[achistikbenny]

A screening test for colon cancer is administered to 1000 people with biopsy -proven colon cancer and to 1000 people without colon cancer. The test results are positive for 250 people of proven cases and 100 of those without colon cancer.The screening test is now to be used on a population of 100,000 with a known prevalence rate of colon cancer of 80 per 100,000. Which of the following is the expected number of true positives and false positives in this population of 100,000 people?


True Positives - False positives

a. 20 - 9992
b. 20 - 89,928
c. 40 - 9992
d. 50 - 89,928
e. 60 - 9992
f. 60 - 89,928
g. 80 - 9992
h. 80 - 89,928

 

[just_md]

Please, mention in head of post that this is NBME question.

 

[nano]

TP and FP

Is A the right answer?

Thanks

 

[timhabana]

Ans is B
Colon Cancer No Colon Cancer Total

Test + 20 9,992 10,012

Test - 60 89,928 89,988

Total 80 99,920 100,000

 

[timhabana]

Sorry, I meant A, I tried drawing a 4x4 table but I could not do it. In fact, to answer this question you would need two 4x4 tables, one with the initial information and the other with what you could reason from it.

 

[sachinkumar]

i got b)...plz tell the correct answer///

 

[Casandra]

.

i got b)...plz tell the correct answer///

hmm... I don't think the author of the post will respond - look at the date of his post...

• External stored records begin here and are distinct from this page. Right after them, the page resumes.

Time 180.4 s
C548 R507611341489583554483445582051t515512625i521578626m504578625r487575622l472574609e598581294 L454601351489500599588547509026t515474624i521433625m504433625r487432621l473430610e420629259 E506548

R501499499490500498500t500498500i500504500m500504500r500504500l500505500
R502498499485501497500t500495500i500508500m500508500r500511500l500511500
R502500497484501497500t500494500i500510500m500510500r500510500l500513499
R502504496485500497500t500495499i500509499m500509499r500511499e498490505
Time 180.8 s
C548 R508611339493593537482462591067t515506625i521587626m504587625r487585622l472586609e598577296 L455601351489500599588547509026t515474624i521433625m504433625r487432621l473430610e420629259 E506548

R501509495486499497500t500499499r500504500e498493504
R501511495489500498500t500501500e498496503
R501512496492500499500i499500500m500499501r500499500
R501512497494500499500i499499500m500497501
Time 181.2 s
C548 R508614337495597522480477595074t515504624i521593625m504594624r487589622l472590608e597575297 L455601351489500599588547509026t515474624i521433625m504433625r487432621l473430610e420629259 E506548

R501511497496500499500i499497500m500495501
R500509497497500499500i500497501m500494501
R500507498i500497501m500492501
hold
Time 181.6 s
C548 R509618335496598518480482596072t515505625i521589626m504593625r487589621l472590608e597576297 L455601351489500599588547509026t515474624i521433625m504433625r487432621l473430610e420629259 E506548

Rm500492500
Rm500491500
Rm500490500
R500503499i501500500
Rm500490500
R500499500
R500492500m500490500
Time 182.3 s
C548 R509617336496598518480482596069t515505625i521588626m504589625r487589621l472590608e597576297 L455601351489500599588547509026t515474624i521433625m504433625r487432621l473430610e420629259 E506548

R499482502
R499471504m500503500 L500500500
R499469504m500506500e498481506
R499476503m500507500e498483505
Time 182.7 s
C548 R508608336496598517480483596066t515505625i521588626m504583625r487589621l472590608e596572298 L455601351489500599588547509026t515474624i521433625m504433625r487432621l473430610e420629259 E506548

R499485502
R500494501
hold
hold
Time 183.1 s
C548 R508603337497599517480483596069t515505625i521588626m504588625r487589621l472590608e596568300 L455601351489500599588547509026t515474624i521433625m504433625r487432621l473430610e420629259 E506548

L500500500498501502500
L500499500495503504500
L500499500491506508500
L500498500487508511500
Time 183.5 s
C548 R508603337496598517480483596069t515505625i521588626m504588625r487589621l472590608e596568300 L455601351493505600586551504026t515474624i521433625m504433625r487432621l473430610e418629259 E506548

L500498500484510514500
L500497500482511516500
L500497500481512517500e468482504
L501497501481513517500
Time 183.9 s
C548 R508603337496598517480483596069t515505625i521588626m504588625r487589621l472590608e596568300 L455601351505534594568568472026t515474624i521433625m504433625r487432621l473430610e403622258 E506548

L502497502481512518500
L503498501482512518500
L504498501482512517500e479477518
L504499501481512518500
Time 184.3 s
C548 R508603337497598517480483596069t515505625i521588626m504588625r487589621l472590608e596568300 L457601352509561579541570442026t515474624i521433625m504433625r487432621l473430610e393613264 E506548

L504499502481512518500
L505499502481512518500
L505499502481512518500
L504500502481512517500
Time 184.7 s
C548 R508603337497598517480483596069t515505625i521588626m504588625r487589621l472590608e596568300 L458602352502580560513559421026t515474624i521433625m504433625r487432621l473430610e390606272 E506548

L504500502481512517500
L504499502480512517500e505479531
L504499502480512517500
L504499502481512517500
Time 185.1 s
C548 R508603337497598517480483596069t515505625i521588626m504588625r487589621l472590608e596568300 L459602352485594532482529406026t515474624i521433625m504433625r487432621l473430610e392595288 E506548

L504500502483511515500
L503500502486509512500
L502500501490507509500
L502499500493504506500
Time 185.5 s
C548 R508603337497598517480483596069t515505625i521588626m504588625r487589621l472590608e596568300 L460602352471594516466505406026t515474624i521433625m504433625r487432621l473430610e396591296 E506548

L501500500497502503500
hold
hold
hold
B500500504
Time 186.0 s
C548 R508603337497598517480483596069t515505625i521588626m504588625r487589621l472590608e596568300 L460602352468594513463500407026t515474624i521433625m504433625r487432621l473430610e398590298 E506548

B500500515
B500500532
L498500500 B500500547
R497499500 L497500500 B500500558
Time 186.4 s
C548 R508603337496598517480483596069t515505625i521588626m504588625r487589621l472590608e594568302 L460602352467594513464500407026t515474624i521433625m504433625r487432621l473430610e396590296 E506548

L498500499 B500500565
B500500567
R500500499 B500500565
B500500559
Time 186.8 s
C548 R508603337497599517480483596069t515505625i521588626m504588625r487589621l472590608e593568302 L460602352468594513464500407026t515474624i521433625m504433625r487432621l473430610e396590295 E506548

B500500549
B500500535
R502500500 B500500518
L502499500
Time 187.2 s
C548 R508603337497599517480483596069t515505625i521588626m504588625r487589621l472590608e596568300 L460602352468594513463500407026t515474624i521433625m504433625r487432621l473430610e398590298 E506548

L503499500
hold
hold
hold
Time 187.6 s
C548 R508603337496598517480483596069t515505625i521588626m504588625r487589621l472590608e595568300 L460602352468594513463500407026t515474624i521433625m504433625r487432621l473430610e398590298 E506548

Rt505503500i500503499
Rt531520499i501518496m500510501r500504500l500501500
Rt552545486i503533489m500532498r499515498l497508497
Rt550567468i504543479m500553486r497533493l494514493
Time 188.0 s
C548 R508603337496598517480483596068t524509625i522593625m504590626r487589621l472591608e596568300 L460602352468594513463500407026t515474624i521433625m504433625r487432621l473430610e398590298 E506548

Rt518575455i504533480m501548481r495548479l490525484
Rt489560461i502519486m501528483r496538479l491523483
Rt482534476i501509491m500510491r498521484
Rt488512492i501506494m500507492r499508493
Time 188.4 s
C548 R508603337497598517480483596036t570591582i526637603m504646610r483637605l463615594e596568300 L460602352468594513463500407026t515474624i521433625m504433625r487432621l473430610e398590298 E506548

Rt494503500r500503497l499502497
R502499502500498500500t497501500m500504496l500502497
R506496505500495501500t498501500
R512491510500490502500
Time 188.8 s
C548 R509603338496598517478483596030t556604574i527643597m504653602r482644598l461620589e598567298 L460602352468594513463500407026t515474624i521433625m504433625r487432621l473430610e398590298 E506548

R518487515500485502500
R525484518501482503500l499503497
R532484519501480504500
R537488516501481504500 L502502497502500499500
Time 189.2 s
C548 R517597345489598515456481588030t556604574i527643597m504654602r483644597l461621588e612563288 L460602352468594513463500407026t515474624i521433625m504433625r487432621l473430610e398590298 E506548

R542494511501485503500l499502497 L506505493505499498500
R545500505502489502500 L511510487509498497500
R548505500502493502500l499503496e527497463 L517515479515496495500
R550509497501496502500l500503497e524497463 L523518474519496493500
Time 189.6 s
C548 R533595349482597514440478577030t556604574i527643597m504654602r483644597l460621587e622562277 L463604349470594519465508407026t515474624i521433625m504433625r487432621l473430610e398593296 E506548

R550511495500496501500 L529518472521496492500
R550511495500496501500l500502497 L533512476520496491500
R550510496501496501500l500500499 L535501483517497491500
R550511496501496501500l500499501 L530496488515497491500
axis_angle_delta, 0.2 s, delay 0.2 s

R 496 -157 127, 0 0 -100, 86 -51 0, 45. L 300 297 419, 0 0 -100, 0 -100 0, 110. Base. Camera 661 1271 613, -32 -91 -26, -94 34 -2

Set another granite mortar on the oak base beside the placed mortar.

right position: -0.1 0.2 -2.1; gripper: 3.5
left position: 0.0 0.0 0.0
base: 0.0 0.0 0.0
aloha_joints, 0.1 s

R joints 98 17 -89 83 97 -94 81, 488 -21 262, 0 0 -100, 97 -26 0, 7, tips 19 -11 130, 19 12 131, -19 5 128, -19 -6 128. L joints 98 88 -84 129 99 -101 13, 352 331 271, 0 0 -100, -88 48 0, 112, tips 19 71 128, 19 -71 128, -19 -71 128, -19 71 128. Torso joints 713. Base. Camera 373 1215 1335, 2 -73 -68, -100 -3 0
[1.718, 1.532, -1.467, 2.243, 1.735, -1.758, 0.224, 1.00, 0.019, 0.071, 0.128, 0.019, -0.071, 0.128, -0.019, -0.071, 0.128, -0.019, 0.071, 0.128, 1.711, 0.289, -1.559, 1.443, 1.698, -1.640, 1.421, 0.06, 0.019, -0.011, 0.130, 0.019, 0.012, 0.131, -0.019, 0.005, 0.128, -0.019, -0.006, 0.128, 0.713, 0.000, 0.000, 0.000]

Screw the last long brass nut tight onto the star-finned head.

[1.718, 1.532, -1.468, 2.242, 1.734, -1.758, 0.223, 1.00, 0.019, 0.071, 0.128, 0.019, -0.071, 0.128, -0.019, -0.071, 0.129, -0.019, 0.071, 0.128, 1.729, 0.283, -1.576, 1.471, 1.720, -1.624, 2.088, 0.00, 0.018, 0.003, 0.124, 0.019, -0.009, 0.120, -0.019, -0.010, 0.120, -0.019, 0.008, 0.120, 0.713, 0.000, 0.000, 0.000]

I got A) but I haven't done that question ever before so if anyone has and knows the answer, please give it us here

 

[belindalimm]

I got A.
First calculate sensitivity and specificity, in this case is 25% and 90%, respectively.

For the case with 10,000 ppl in which 80 ppl definitely have cancer, just apply the sensitivity, 80*25%=20(true positive), and the remaining 99920 ppl are definitely without cancer, and here just apply specificity, 99920*90%=89928, substract 99920 by 89928 and then get the false positive 9992.